Changed the names of function arguments from ‘x’ to ‘model’ or ‘distance.matrix’ for consistency. This might break code written previously, but I hope argument names are more self-explanatory now.
The function rf_spatial() now fits a non-spatial model first, and only generates spatial predictors for these distance.thresholds that show positive spatial autocorrelation.
Added a new function named filter_spatial_predictors(), that removes redundant spatial predictors within rf_spatial().
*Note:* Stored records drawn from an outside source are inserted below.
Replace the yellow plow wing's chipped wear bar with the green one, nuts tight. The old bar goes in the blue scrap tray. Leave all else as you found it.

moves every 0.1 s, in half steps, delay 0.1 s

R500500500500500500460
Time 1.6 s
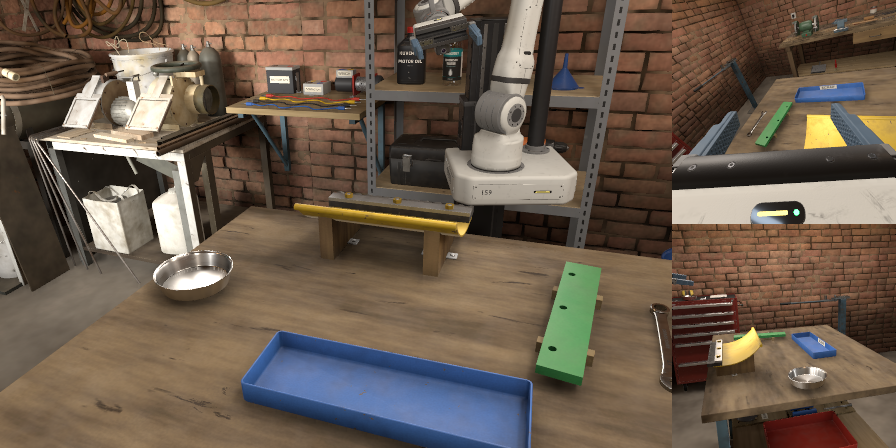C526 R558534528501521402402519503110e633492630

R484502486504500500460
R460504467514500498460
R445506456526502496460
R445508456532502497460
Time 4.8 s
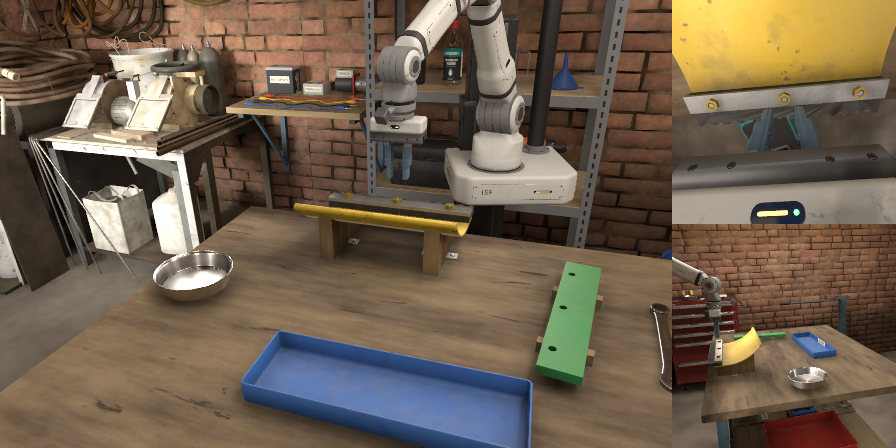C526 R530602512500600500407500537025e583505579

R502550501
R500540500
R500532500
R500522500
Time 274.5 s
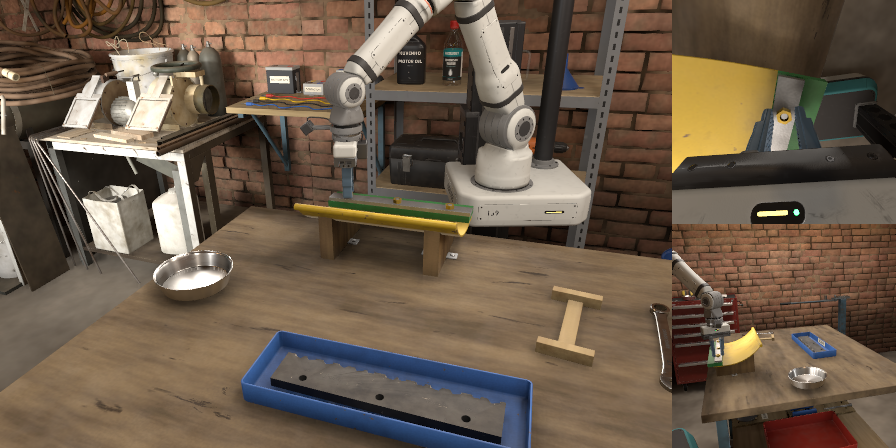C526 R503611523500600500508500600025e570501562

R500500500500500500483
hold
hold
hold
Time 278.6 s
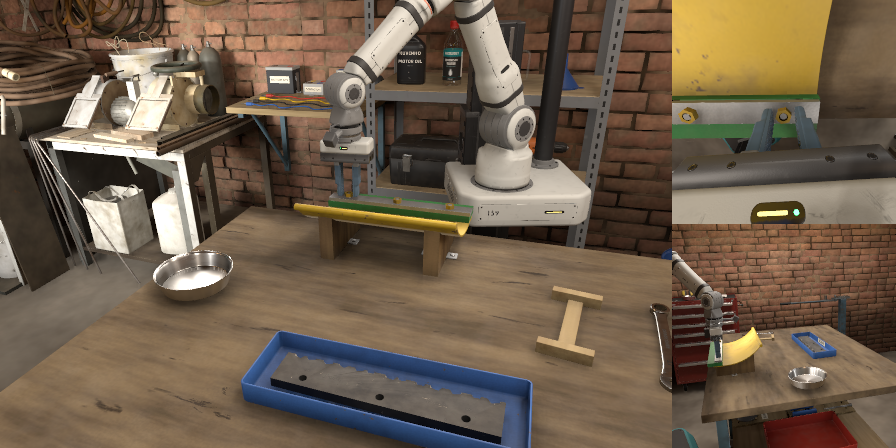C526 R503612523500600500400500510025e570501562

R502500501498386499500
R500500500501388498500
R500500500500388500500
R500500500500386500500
It shouldn’t lead to changes in the spatial models fitted with previous versions, but it will make them more parsimonious.
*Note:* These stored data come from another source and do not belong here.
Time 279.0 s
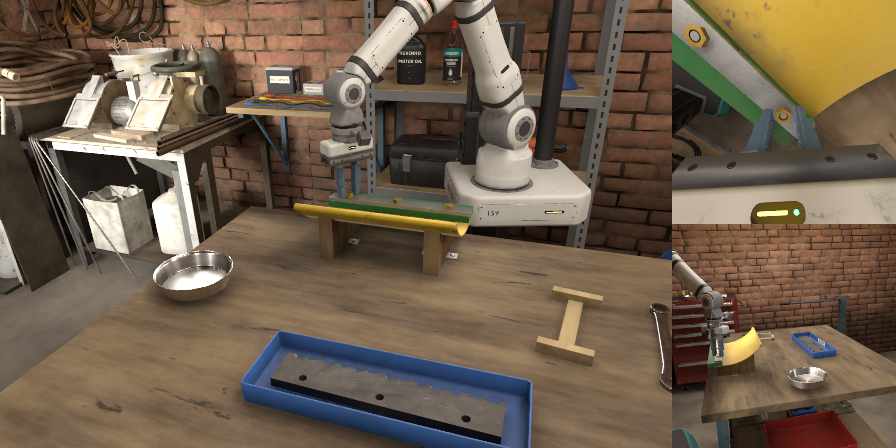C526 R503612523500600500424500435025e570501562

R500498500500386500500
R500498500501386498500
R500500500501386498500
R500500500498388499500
Changed the style of the package’s boxplots.
When using rf_repeat(), the median of the variable importance scores, performance scores, and Moran’s I is reported, instead of the mean.
Added the functions plot_training_data() and plot_moran_training_data() to help explore the training data prior to modeling.
Also fixed an issue where response variables could be identified as binary by mistake.
A bug regarding the predictions generated by rf()
that
affected every other function fitting models has been fixed. Previously,
the model predictions came from the “predictions” slot produced by
ranger()
. Such predictions are produced from the out-of-bag
data during model training, and are different and lead to lower R
squared values than those produced with predict(). Now the predictions
yielded by rf() are generated with predict(), and therefore you might
notice that now models fitted with spatialRF functions perform better
than before, because they do.
The function print_evaluation()
does not use huxtable
any longer to print the evaluation results, and only shows the results
of the testing model.
Added support for binary data (0 and 1). The function
rf()
now tests if the data is binary, and if so, it
populates the case.weights
argument of ranger
with the new function case_weights()
to minimize the side
effects of unbalanced data.
Fixed an issue where rf() applied the wrong is.numeric check to the response variable and the predictors that caused issues with tibbles.
Removed the function scale_robust() from rf(), and replaced it with scale(). It was giving more troubles than benefits.
Simplified rf_spatial().
Modified rf_tuning() to better tune models fitted with rf_spatial().
Minor fixes in several other functions.
All ‘sf’ dependencies removed from the package.